I wrote three TensorFlow (TF) editions of this book, published by O'Reilly in 2017, 2019, and 2022. If you have already read the latest TensorFlow edition of this book, here are the main changes you will find in this book (for changes between editions 1 and 2, see https://homl.info/changes2, and for changes between editions 2 and 3, see https://homl.info/changes3):
- All the code in the book was updated to recent library versions.
- All the code in Part 2 was migrated from TensorFlow and Keras to PyTorch. There were significant changes in all of these chapters.
- TensorFlow-specific content was removed, including former Chapter 12 (Custom Models and Training with TensorFlow) and Chapter 13 (Loading and Preprocessing Data with TensorFlow), and former Appendices C (Special Data Structures) and D (TensorFlow Graphs).
- The new Chapter 10 now introduces PyTorch, as well as TorchVision, TorchMetrics, and hyperparameter tuning using Optuna.
- I also added three big chapters on transformers (this is by far what required the most work, along with the SSM appendix):
- Chapter 15 covers transformers for natural language processing.

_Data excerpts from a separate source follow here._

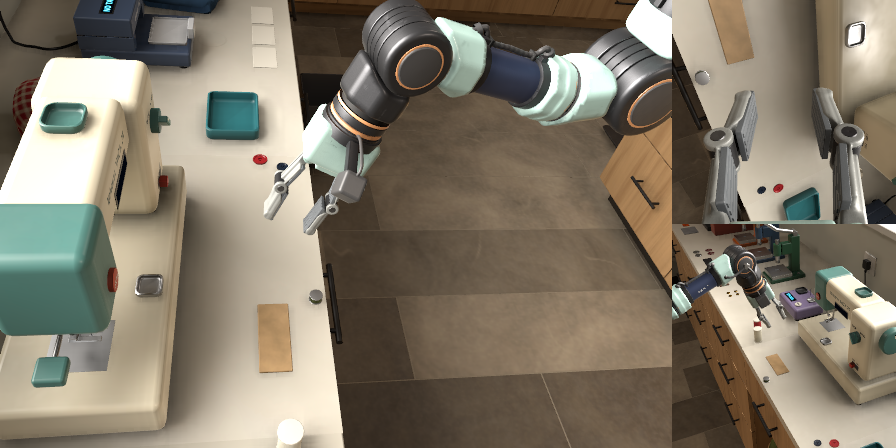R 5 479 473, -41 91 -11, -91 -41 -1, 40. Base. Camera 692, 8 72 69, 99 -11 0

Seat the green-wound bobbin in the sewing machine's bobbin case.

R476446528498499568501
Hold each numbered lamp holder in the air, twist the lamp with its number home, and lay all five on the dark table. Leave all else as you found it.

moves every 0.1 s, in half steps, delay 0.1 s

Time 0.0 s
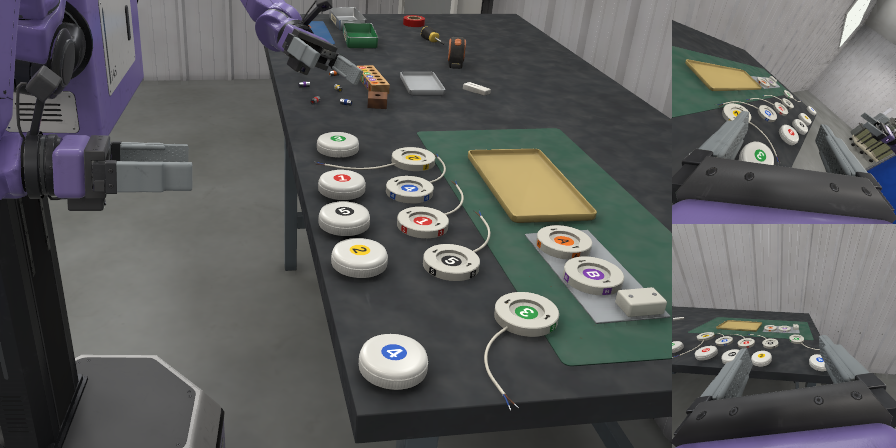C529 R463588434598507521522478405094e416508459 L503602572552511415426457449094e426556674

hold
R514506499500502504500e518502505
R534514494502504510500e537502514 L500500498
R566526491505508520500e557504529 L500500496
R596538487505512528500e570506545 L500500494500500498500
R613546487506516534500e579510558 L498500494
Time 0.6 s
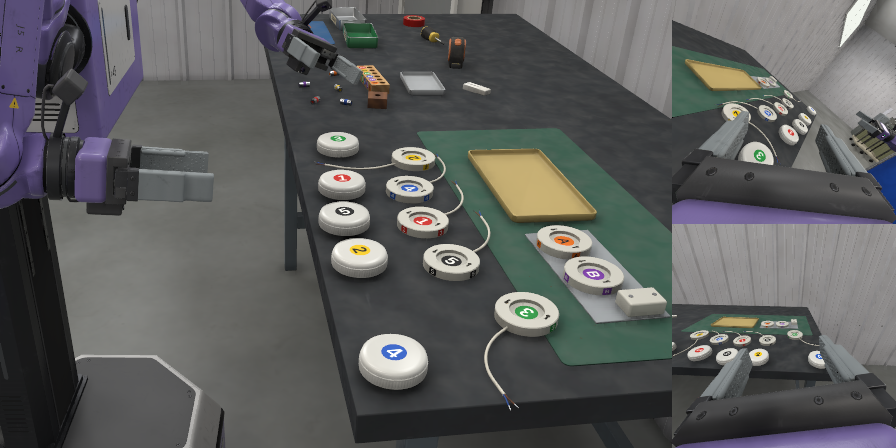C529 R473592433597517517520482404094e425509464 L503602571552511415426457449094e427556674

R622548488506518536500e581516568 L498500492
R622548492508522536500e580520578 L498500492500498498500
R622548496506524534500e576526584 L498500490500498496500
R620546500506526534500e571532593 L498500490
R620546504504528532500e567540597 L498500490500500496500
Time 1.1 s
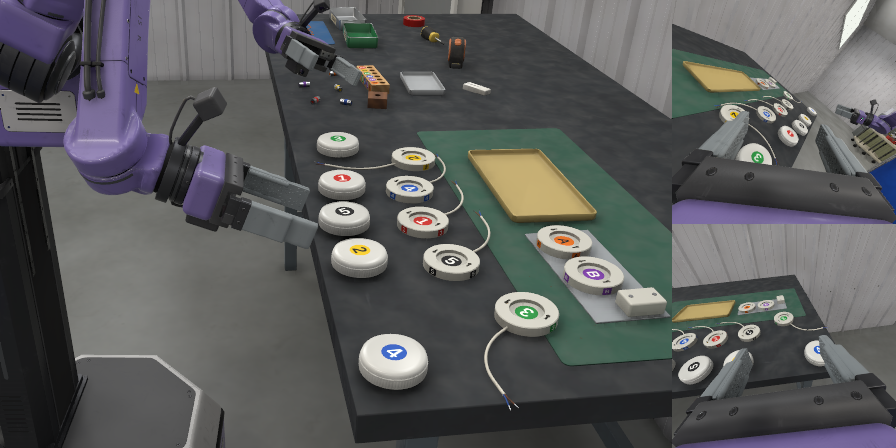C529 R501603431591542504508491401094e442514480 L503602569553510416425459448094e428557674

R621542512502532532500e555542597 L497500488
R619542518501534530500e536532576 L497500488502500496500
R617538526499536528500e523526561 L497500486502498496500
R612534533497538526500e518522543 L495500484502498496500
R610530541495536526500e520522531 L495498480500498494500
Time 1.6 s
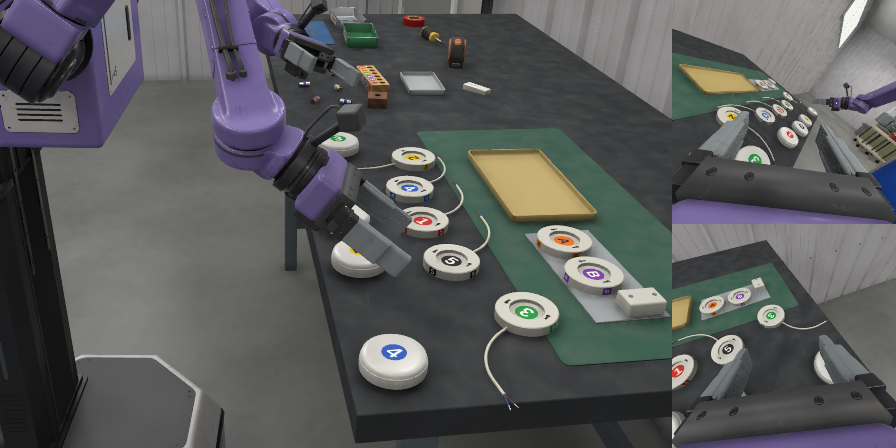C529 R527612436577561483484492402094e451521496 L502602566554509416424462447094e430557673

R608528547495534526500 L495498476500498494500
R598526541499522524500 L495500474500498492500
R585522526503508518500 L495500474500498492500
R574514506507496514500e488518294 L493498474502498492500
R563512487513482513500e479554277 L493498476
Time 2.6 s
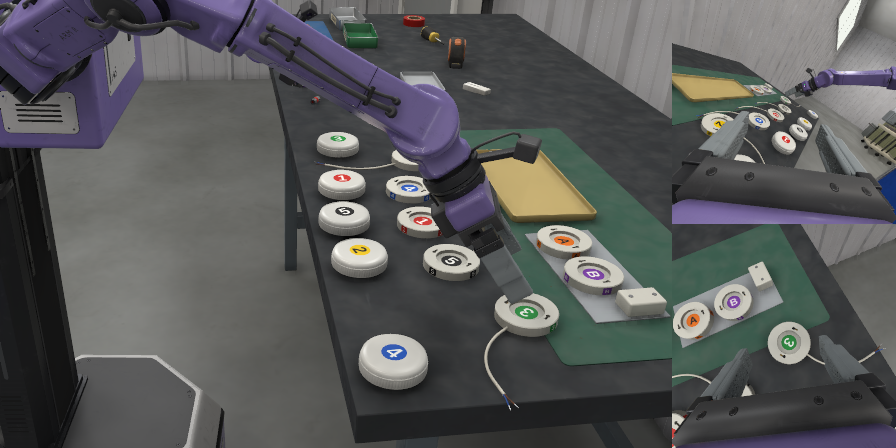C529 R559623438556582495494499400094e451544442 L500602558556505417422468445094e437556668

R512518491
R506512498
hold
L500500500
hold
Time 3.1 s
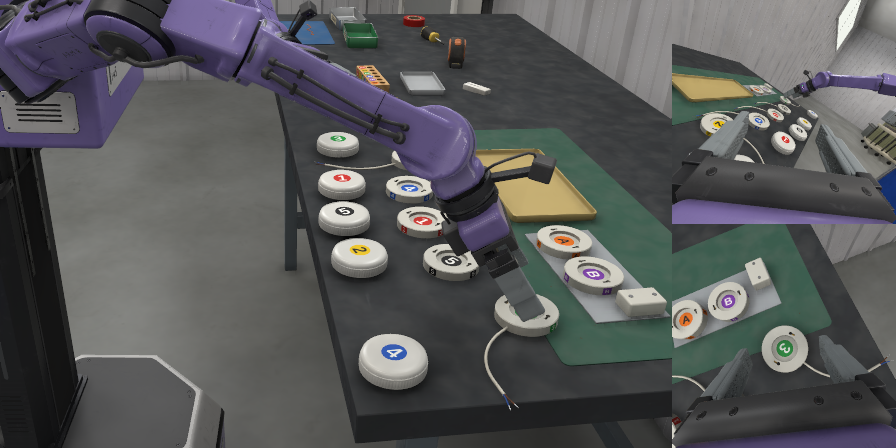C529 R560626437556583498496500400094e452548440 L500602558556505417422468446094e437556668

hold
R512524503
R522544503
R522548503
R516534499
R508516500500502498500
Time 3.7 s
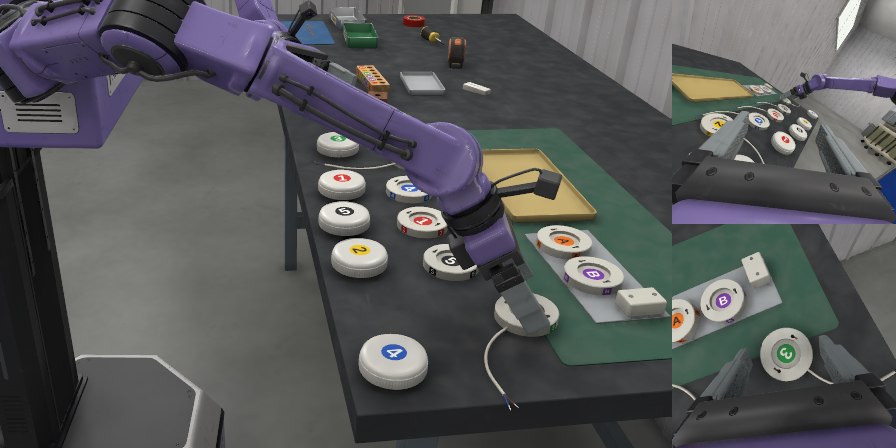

We build a Transformer from scratch, and use it to create a translation system from English to Spanish. Then we learn about encoder-only models like BERT, great for text classification tasks, multiple choice question answering, and more. Then we learn about decoder-only models like GPT, which are excellent at text generation, zero-shot learning, and much more. We then proceed to create a Transformer-based chatbot using pretrained models from the Hugging Face Hub. We learn how to fine-tune a pretrained model using SFT, RLHF, and DPO. Finally, we learn about RAG, vector databases, and how to connect the chatbot to tools, including using MCP.
- Chapter 16 presents vision transformers (including ViT, DEiT, PVT, Swin, DINO, and more) and multimodal transformers (including VideoBERT, ViLBERT, CLIP, DALL·E, Perceiver, Flamingo, BLIP, and more).
- Chapter 17, available online at https://homl.info/, discusses several advanced techniques to speed up and scale up transformers. This includes ways to speed up decoding, such as Key/Value caching and speculative decoding. We also look at how to accelerate attention, including sparse attention techniques (such as the Sparse Transformer, LongFormer, BigBird, and the Routing Transformer) and approximate attention techniques (such as the Reformer, Linformer, Performer), and projection-sharing techniques such as multi-query attention, grouped-query attention, and multi-head latent attention, and optimized implementations such as FlashAttention. We then scale up using mixture of experts (MoE), and speed up training using parameter-efficient fine-tuning (PEFT) such as low-rank adaptation (LoRA), activation checkpointing, sequence packing and bucketing, gradient accumulation, and various parallelism techniques.
- Chapter 18 goes into more depth on diffusion models, and also shows how to use pretrained diffusion models.
- Chapter 19 on reinforcement learning now covers Actor-Critic algorithms, including PPO, and it shows how to train your own agent to beat an Atari game, using the Stable-Baselines3 library.
- There are also three new appendices:
- Appendix B (Mixed Precision and Quantization) explains how to shrink models so they can run faster and fit on smaller devices.
- Appendix D (Relative Positional Encoding) discusses advanced positional encoding techniques for transformers.
- Appendix E presents state-space models (SSMs).
- I also added Appendix F on older popular artificial neural network architectures, available online.
- To make room for the newer content, the chapter on support vector machines (SVMs) was moved online and renamed to Appendix C; the last two appendices are also online at the same URL, and the deployment chapter was partially merged into Chapter 10.
The three editions of the TensorFlow/Keras version of this book are nicknamed homl1, homl2, and homl3. This book, which is the first edition of the PyTorch version, is nicknamed homlp. Try saying that three times in a row.
Note that most of the changes compared to the latest TensorFlow edition are in the second part of the book. If you have read homl3, then don't expect big changes in the first part of the book, other than up-to-date libraries: the fundamental concepts of machine learning haven't changed since 2022.